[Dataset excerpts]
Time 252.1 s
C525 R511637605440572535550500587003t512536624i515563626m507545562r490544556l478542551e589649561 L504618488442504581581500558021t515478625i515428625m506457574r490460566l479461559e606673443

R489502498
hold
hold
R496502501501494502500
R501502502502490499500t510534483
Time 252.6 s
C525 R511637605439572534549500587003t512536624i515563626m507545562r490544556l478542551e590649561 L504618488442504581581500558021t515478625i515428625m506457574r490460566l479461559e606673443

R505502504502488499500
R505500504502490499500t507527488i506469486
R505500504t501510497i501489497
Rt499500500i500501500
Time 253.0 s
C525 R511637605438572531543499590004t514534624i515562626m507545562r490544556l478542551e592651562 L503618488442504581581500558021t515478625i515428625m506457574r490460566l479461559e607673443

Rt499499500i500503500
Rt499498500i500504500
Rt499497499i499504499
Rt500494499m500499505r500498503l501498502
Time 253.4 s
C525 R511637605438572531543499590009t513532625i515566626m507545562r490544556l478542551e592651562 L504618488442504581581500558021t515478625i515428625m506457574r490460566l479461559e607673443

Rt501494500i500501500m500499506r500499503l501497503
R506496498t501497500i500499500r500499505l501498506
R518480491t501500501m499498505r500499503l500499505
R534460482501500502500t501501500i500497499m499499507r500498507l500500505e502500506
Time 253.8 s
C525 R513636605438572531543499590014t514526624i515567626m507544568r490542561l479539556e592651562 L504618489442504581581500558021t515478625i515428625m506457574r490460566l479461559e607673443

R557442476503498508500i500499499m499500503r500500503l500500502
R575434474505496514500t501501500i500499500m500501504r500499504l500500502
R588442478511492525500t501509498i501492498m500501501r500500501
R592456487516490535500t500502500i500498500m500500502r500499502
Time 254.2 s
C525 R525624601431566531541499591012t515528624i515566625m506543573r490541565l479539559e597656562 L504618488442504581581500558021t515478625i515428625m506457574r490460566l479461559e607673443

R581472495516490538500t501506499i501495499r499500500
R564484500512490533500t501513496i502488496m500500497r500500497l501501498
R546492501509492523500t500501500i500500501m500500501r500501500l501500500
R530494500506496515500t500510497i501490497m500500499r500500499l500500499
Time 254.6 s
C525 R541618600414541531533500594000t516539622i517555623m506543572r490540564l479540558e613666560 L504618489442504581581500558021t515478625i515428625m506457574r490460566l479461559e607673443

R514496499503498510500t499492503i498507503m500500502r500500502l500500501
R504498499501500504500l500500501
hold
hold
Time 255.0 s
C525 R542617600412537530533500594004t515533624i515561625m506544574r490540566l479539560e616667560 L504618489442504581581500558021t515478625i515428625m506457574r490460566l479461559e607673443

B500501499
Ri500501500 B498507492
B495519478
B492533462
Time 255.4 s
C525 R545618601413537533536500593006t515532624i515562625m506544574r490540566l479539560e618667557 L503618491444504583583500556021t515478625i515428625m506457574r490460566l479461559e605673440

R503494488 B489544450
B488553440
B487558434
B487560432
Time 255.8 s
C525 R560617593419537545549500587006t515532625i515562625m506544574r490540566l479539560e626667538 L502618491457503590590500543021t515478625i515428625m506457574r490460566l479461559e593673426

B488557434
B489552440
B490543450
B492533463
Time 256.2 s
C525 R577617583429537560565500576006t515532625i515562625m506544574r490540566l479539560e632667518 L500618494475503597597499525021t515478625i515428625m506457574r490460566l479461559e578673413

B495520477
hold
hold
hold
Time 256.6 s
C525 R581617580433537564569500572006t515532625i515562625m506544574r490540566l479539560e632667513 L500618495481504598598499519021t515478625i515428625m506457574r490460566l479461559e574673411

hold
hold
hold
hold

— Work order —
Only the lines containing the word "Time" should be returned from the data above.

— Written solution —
Time 252.1 s
Time 252.6 s
Time 253.0 s
Time 253.4 s
Time 253.8 s
Time 254.2 s
Time 254.6 s
Time 255.0 s
Time 255.4 s
Time 255.8 s
Time 256.2 s
Time 256.6 s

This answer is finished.